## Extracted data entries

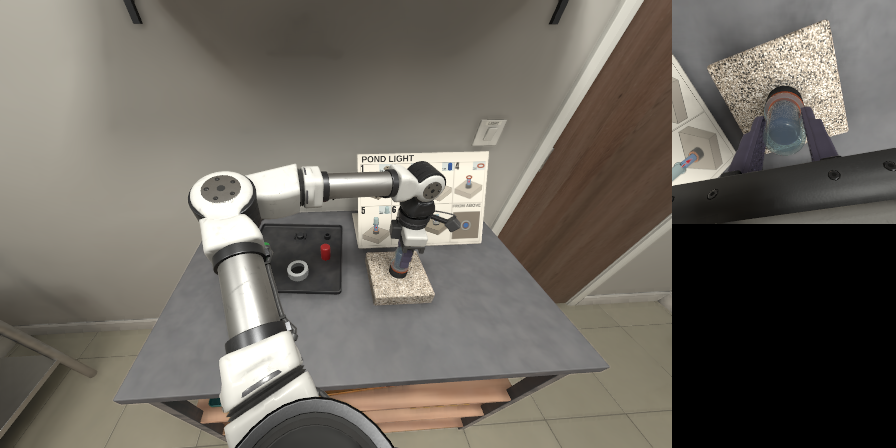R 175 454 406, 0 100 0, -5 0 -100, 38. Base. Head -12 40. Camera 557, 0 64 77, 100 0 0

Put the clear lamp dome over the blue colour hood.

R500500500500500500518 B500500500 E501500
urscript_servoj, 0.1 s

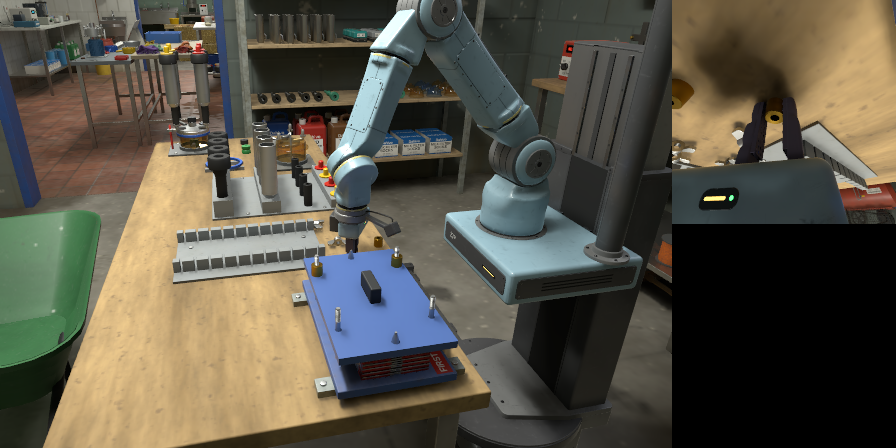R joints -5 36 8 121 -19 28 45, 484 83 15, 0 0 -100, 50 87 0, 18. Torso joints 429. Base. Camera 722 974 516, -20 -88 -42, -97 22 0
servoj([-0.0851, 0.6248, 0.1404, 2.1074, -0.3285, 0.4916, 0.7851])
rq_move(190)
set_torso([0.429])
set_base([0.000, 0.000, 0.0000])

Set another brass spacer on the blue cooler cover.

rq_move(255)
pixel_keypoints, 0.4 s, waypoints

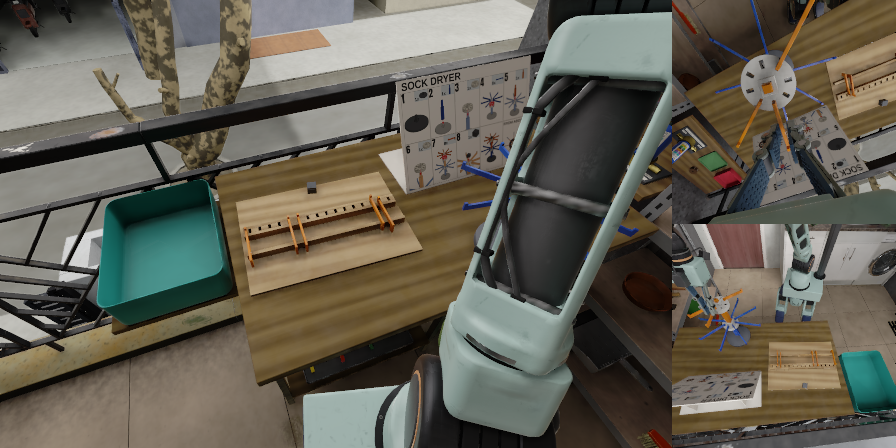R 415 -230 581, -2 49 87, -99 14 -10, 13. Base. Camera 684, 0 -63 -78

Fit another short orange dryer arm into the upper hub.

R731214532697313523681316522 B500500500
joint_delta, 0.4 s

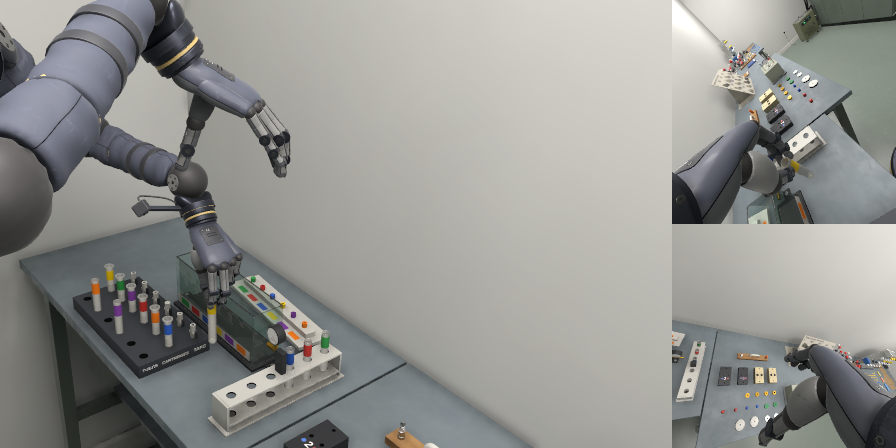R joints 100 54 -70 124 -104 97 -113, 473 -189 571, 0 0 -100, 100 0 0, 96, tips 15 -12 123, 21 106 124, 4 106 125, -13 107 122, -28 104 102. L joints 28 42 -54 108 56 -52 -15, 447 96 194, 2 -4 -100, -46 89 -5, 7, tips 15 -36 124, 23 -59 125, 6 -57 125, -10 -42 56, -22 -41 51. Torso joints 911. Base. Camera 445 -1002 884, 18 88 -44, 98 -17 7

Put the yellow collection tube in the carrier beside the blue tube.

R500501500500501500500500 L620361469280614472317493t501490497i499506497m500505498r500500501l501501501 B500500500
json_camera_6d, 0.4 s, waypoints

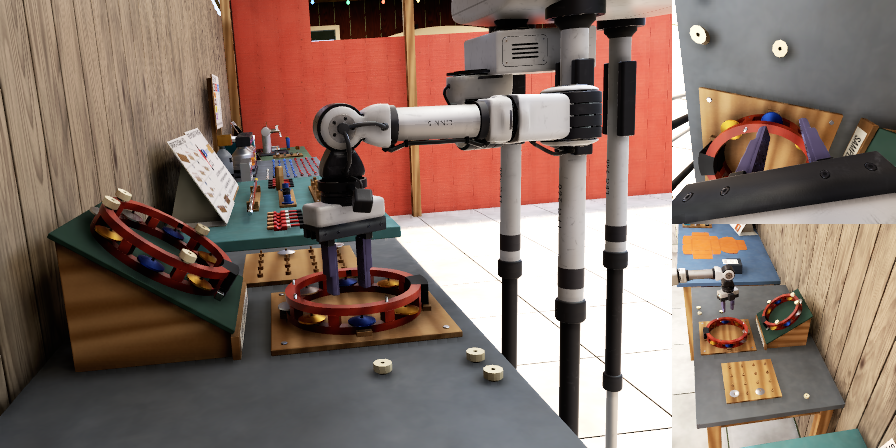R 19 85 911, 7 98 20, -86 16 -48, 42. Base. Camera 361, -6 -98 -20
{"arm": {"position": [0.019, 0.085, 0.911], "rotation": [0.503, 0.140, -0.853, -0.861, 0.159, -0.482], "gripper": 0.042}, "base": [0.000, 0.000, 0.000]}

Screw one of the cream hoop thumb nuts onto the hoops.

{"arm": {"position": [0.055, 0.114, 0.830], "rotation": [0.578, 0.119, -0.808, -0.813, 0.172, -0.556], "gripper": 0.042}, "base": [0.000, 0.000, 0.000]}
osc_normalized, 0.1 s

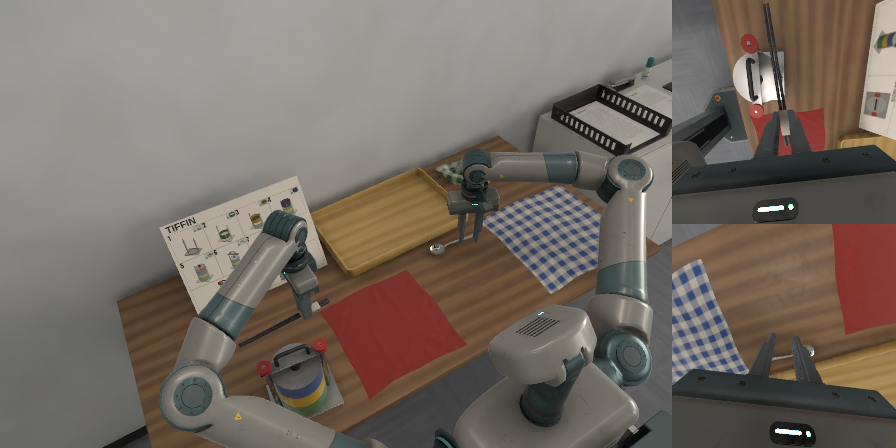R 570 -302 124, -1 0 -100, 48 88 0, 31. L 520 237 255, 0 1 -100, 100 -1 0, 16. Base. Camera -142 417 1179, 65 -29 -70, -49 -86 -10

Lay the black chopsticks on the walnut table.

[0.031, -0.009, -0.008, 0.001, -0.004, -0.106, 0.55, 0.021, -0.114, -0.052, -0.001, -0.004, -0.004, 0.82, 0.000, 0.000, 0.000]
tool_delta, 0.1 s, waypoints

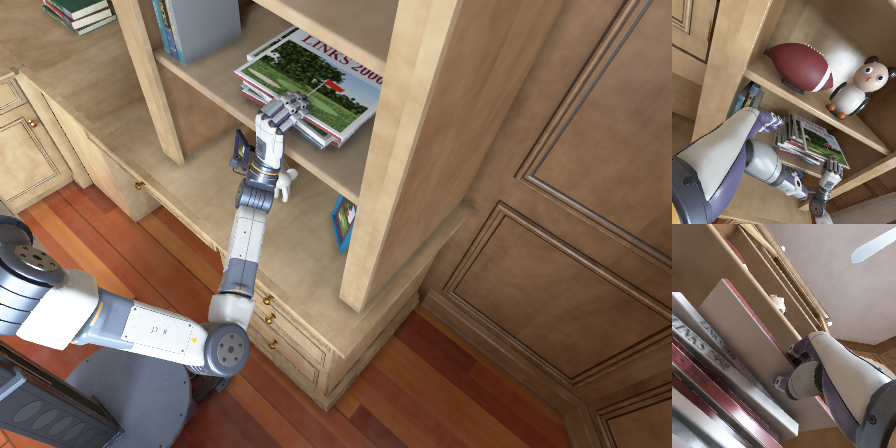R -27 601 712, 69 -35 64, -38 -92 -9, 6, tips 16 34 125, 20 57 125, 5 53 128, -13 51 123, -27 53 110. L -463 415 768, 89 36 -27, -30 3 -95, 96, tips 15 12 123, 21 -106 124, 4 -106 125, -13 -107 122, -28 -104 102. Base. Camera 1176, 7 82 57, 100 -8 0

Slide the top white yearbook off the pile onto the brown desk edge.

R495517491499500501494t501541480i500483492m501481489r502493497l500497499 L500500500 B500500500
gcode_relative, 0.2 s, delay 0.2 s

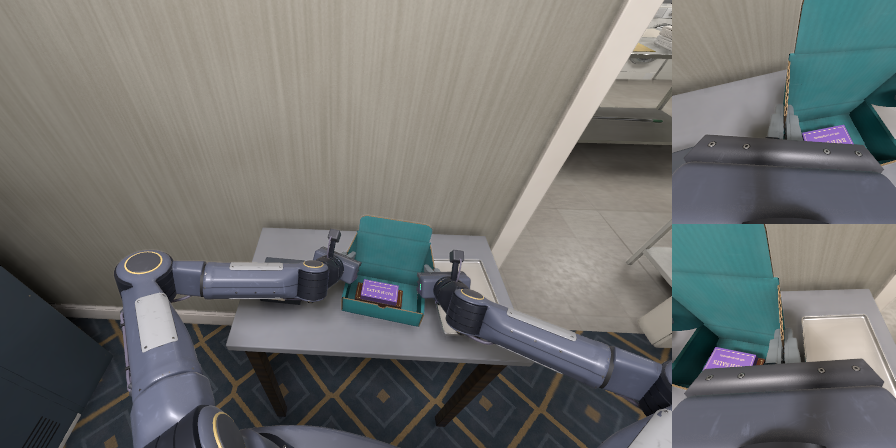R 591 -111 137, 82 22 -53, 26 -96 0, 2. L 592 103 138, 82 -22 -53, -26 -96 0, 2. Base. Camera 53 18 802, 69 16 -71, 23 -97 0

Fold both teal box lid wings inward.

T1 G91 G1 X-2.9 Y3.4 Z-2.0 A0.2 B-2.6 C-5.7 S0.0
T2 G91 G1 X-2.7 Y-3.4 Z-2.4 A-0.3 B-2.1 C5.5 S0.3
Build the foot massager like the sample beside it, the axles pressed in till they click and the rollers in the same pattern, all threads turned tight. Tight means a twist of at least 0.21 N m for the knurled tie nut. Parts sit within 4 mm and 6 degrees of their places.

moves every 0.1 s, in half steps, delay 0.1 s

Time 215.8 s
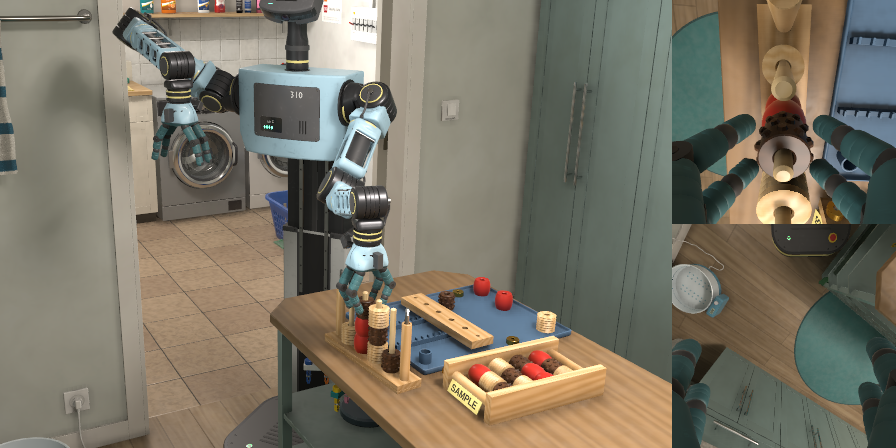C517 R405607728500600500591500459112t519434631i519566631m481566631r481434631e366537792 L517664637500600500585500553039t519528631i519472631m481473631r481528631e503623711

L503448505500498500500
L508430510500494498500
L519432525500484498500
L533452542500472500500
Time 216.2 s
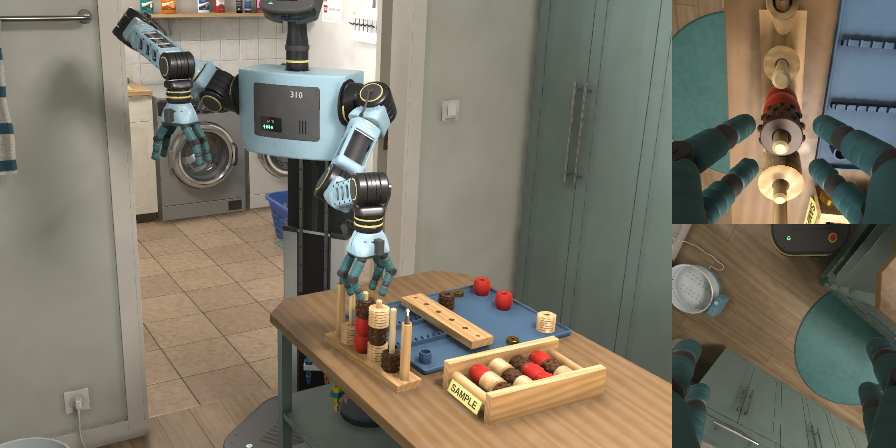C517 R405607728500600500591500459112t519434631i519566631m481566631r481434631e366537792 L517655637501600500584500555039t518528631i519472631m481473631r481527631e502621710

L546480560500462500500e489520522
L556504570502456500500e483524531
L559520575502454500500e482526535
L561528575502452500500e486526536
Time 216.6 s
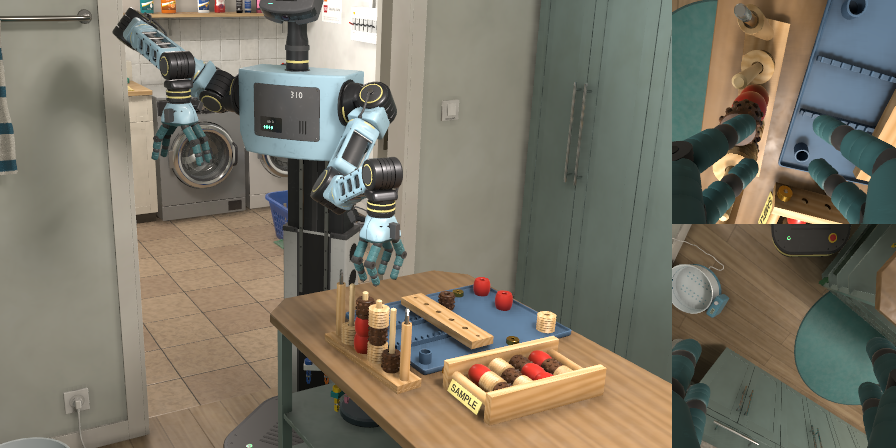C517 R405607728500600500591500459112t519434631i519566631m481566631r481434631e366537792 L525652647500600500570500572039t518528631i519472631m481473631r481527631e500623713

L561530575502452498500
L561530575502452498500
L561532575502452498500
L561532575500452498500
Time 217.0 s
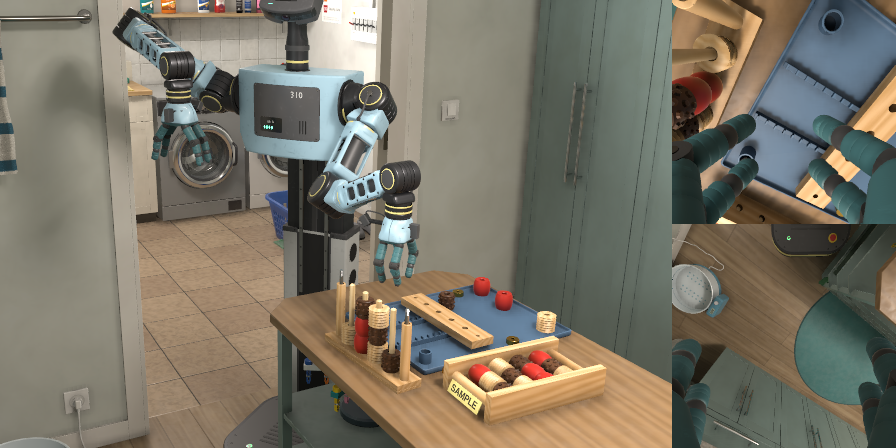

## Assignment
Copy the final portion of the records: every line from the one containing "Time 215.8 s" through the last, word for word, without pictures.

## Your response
Time 215.8 s
C517 R405607728500600500591500459112t519434631i519566631m481566631r481434631e366537792 L517664637500600500585500553039t519528631i519472631m481473631r481528631e503623711

L503448505500498500500
L508430510500494498500
L519432525500484498500
L533452542500472500500
Time 216.2 s
C517 R405607728500600500591500459112t519434631i519566631m481566631r481434631e366537792 L517655637501600500584500555039t518528631i519472631m481473631r481527631e502621710

L546480560500462500500e489520522
L556504570502456500500e483524531
L559520575502454500500e482526535
L561528575502452500500e486526536
Time 216.6 s
C517 R405607728500600500591500459112t519434631i519566631m481566631r481434631e366537792 L525652647500600500570500572039t518528631i519472631m481473631r481527631e500623713

L561530575502452498500
L561530575502452498500
L561532575502452498500
L561532575500452498500
Time 217.0 s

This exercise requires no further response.